Inoltre, in questa edizione, sarà riaperto al pubblico un parco ormai dismesso da decenni, quello di Villa Gasteiger, storico edificio di Bolzano all’incrocio tra Ponte Druso e Via Dante. Sarà all’interno di questo riscoperto polmone verde – ribattezzato l’OASIE Transart – che si terrà la grande festa di apertura prevista per il 13 settembre alle 21:. All’interno della festa, a confermare l’impegno del festival per andare oltre le frontiere, anche quelle immaginarie, sarà presentata Who’s Next? la mostra che in collaborazione con la struttura d’accoglienza bolzanina Dormizil fa luce sulla questione dei senza fissa dimora e della loro invisibilità agli occhi della società.
Ampio è poi lo spazio dedicato ai talk, sempre all’interno della cornice di OASIE Transart.

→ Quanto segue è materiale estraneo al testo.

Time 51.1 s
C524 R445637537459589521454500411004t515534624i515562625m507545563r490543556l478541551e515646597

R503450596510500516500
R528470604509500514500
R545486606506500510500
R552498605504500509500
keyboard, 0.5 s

Nell’ambito di quelle che vengono definite Transart Experiences sarà possibile assistere agli interventi di alcuni degli artisti e dei collaboratori. Degno di nota, l’incontro dedicato all’interazione tra creatività musica e intelligenza artificiale, preceduto nella stessa mattina del 20 settembre alle 9 da un talk con Alain Mongeau, fondatore e direttore di MUTEK. Alle 11 del 23 settembre, infine, nel giardino di Villa Gasteiger ci sarà Thomas Bangalter, co-fondatore dei Daft Punk, in dialogo con il pubblico per uno speciale matinée elettronico.

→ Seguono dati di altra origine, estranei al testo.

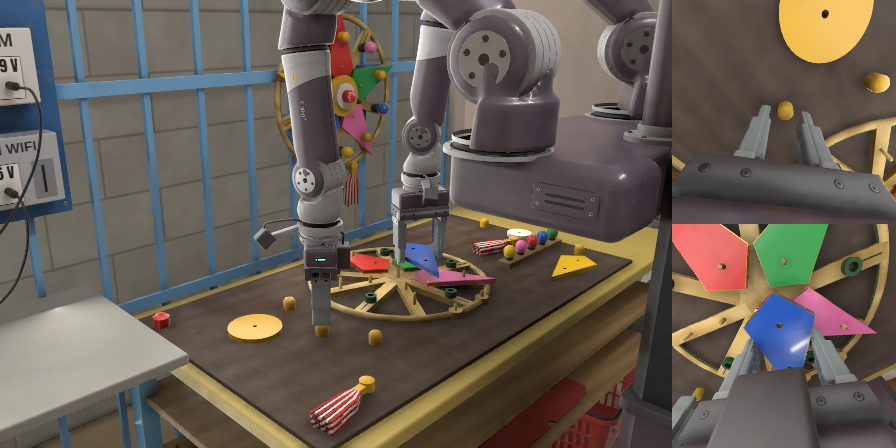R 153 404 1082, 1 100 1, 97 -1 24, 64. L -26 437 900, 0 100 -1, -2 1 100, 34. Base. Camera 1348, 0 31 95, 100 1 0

L’apertura delle prevendite è fissata per il 10 agosto sul sito o presso l’OASIE Transart. Motivo d’orgoglio per tutta la regione, il festival si conferma capace di creare forti sinergie tra il sistema produttivo privato, gli enti pubblici e il mondo della cultura. Il tutto, a vantaggio del fruitore che può godere di un prodotto culturale capace di tenere testa a manifestazioni internazionali.